If the god of vengeful spirits called me
Laughing from the sky and suffering
Know that your sorrow is my ecstasy.
The loss of your love is the gain of my hate!”Then endure, brace yourself and die,
Overwhelmed by a sense of worthless anger.
Half easier with Powerfuller than me
The tears I shed rejoiced to see me.But it’s not. How is it that joy is killed,
And why not let the best hope ever sown bloom?

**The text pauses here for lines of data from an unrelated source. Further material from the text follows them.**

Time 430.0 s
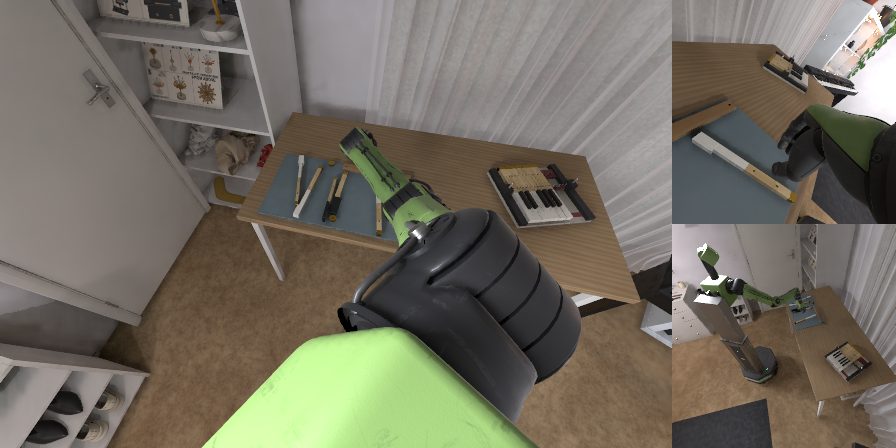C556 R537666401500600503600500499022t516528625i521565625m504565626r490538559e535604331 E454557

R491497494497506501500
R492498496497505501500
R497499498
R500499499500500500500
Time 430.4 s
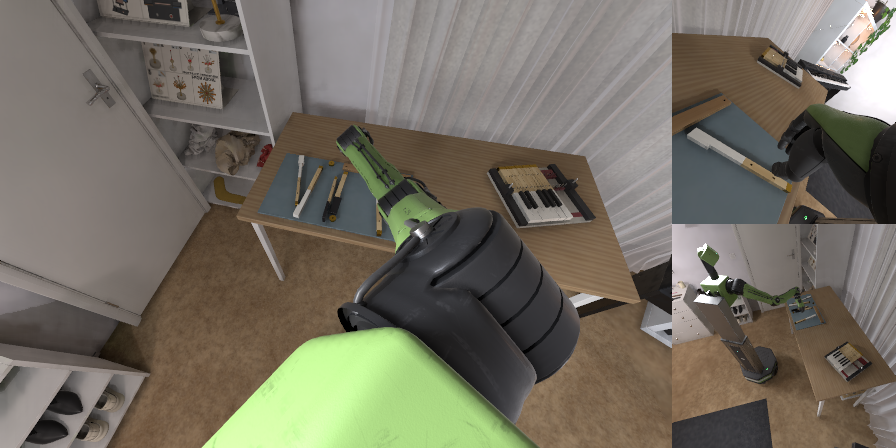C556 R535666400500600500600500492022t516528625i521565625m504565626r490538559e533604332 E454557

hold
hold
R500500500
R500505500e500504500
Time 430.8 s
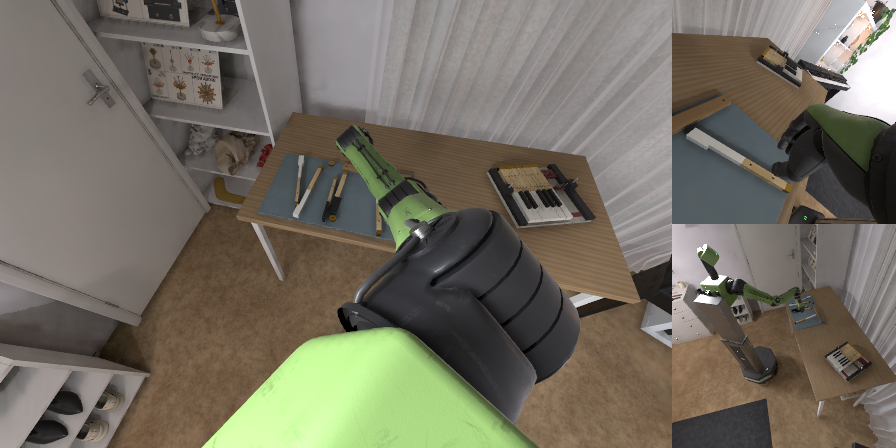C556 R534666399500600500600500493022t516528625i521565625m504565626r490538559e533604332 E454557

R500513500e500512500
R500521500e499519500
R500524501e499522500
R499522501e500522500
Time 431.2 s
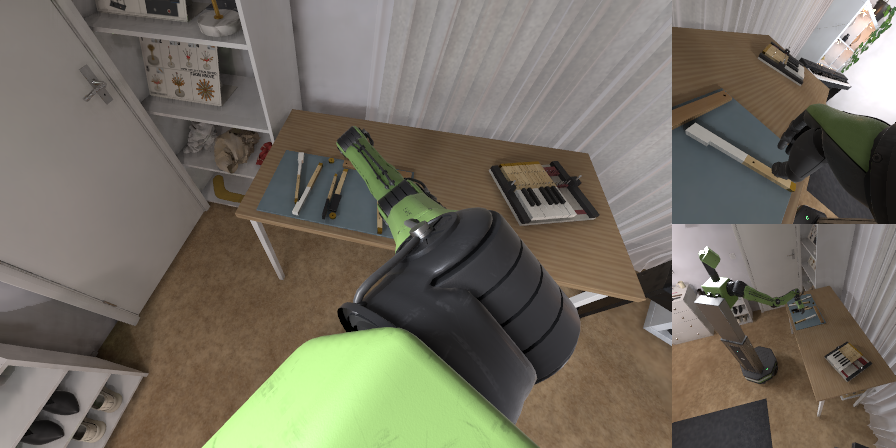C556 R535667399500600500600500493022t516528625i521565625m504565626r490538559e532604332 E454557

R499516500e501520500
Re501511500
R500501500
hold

— Class Casualty blocks the sun and rain,
And roll the dice Joy time groans…
These blind doomsters were easily scattered
Bliss about my pilgrimage as pain.
However, this reading subverts the canonical line. 500 days of summerA more sensible interpretation would be: First-time viewers should come to sympathize primarily with Tom. From Tom’s perspective we experience action and share emotions through relationships. Later sessions should instill sympathy for Summer, who constantly repeats that he doesn’t want anything serious. . Tom naively believes that the two are destined to be together. He projects the woman he wants to marry onto Summer rather than accepting her for who she is. Summer, by contrast, is unaware of herself and is mostly honest about her desires, but often misleads Tom. , a man named Tom).
Talk about projection! I think this reading draws people in because it shows a certain level of emotional maturity. We implicitly pat ourselves on the back for our own development if we could see how wrong they were both.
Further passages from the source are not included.